Abstract:
At a fixed intensity measure (IM) level, the accuracy of engineering demand parameter (EDP) prediction is jointly controlled by the number of ground-motion acceleration time histories and the corresponding conditional dispersion. In nonlinear time-history analysis, structural response predictions can exhibit substantial variability when ground-motion records are selected from a finite sample pool. Although seismic design codes worldwide specify minimum numbers of input ground motions, such requirements remain largely empirically derived and lack a unified quantitative framework linking record count, input uncertainty, and prediction accuracy. Structures with distinct dynamic characteristics also display varying sensitivity to ground-motion attributes. Compared with short-period systems, medium- and long-period structures are generally more sensitive to velocity- and displacement-related ground-motion features. Spectral acceleration at the fundamental period [ Sa(T1) ] typically serves as a more efficient IM for short-period structures, whereas peak ground velocity (PGV) and Housner intensity (HI) are better suited for long-period counterparts.
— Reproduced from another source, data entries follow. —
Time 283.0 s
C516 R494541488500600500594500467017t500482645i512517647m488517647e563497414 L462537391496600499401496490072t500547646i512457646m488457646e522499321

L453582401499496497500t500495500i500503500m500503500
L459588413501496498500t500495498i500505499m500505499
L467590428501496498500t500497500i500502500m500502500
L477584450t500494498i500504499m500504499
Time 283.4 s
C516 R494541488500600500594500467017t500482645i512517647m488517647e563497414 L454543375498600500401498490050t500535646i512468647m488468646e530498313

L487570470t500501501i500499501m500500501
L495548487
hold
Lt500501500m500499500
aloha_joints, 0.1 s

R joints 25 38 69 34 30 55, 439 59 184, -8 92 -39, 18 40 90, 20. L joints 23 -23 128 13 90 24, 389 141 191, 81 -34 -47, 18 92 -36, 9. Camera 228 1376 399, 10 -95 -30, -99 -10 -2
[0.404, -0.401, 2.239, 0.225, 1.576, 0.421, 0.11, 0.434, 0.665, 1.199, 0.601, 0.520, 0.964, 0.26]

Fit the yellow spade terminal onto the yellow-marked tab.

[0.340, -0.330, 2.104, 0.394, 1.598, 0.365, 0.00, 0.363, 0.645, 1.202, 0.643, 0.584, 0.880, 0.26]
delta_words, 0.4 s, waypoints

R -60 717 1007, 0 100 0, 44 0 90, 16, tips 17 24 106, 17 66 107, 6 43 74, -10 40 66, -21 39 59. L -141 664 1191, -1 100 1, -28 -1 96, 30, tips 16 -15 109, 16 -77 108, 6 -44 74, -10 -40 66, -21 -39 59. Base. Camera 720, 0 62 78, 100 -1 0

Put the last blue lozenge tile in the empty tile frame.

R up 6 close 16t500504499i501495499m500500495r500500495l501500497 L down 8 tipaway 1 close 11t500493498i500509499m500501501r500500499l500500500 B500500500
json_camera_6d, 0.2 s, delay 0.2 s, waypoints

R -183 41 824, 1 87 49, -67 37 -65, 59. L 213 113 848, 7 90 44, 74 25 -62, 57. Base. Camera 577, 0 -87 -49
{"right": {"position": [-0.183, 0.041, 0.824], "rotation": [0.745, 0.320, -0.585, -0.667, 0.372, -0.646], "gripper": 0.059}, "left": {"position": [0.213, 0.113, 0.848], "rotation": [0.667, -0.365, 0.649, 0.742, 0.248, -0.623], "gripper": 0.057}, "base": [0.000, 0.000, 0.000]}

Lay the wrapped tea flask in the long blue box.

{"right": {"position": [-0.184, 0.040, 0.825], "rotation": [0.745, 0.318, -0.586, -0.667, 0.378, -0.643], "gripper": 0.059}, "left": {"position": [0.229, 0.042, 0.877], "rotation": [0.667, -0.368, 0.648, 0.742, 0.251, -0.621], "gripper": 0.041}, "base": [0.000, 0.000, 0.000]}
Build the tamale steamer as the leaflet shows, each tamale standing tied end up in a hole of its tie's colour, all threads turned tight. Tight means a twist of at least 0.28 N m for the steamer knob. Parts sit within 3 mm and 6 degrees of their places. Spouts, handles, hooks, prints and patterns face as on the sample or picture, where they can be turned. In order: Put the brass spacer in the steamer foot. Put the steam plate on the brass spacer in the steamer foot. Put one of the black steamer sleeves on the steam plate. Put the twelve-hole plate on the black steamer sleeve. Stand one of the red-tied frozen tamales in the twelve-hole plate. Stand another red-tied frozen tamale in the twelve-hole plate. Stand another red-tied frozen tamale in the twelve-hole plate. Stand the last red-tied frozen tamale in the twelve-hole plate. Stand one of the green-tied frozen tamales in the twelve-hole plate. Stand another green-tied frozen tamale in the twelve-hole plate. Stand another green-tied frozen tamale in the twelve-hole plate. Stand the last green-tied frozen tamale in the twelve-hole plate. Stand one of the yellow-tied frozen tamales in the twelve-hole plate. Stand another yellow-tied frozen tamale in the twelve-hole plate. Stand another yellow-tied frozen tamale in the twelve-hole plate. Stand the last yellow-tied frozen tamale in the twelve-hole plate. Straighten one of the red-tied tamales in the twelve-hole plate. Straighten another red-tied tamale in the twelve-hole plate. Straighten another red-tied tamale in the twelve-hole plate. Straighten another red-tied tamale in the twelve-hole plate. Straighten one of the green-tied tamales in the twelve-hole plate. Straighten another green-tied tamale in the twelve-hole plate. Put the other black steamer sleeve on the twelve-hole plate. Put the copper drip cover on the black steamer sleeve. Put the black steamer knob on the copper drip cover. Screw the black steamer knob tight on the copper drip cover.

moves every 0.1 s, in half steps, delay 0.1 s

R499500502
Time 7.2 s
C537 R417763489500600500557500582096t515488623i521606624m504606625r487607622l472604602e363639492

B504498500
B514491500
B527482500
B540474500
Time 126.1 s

From the perspective of performance-based seismic demand assessment, the accuracy of EDP prediction is tightly coupled to the chosen IM; a more efficient IM can reduce the number of ground motions needed to meet a predefined target accuracy. Accordingly, the minimum number of input records should vary with a structure’s dynamic properties. Prior research has explored ground-motion sample sizes and their impacts on structural response evaluation, yet code provisions still rely predominantly on engineering experience. Existing work has largely focused on how record quantity, record selection schemes, and processing techniques affect the conditional mean of EDPs. By contrast, few systematic quantitative investigations have addressed IM-conditioned dispersion and associated sampling uncertainty under finite-sample conditions, as well as the quantification of the minimum number of ground motions required to achieve a target EDP prediction accuracy.
To fill this research gap, this study quantifies the interrelationships among IM-conditioned dispersion, sampling uncertainty, EDP prediction accuracy, and minimum sample size. A dataset comprising 3 969 unscaled ground-motion acceleration time histories is adopted. Four candidate IMs are considered: peak ground acceleration (PGA), spectral acceleration at the fundamental period [ Sa(T1) ] , peak ground velocity (PGV), and Housner intensity (HI). Two frame archetypes with contrasting dynamic properties are selected as case structures: a short-period frame with a fundamental period (T1=0.3 s), and a medium-period frame with (T1=1.35 s). IM–EDP seismic demand models are developed via nonlinear dynamic analyses, and IM-conditioned EDP dispersion is estimated from regression residuals. A repeated random sampling framework is then implemented to characterize the sampling distributions of conditional dispersion and relative prediction error under varying ground-motion sample sizes. Relative prediction error is adopted as the metric quantifying EDP prediction accuracy, while the median and 95th percentile interval are used to represent central tendency and sampling uncertainty, respectively.
The results reveal that sampling uncertainty in both conditional dispersion and relative prediction error gradually diminishes as the number of ground motions increases. For sample sizes exceeding 10 records, the influence of sampling uncertainty on EDP prediction accuracy can be reasonably neglected. When more than 20 ground motions are employed, the median of the conditional dispersion distribution stabilizes substantially; this indicates that the central tendency of conditional dispersion barely changes with further sample size growth, though sampling uncertainty persists. Beyond this threshold, increasing the number of ground motions no longer markedly alters the typical conditional dispersion level, but rather ensures that resultant EDP predictions satisfy the predefined accuracy criteria. When sampling uncertainty is explicitly accounted for and the acceptance criterion is defined such that 95% of relative prediction errors fall within a specified tolerance band (e.g., ±5%), the optimal IM and corresponding minimum sample size can be determined for structures with different fundamental periods. For the short-period frame, [ Sa(T1) ] emerges as the optimal IM, requiring a minimum of 5 ground motions. For the medium-period frame, HI constitutes the optimal IM, with a minimum sample size of no less than 80 records. These outcomes demonstrate that the optimal IM and required ground-motion quantity differ substantially for structures with distinct dynamic characteristics. More critically, EDP prediction accuracy is not solely controlled by sample size but dominated by IM selection. Once the characteristic conditional dispersion of a given IM is quantified, the minimum sample size required to achieve a target prediction accuracy can be readily calculated.
In summary, this study elucidates the inherent quantitative relationships among IM-conditioned dispersion, sample size, and EDP prediction accuracy under finite-sample and sampling uncertainty conditions. The findings provide a quantitative theoretical basis for selecting optimal intensity measures and determining the minimum number of ground-motion time histories required for nonlinear time-history analysis of structures with varied dynamic properties. This work can also improve the reliability and efficiency of seismic demand model calibration, seismic performance evaluation, and structural fragility function derivation.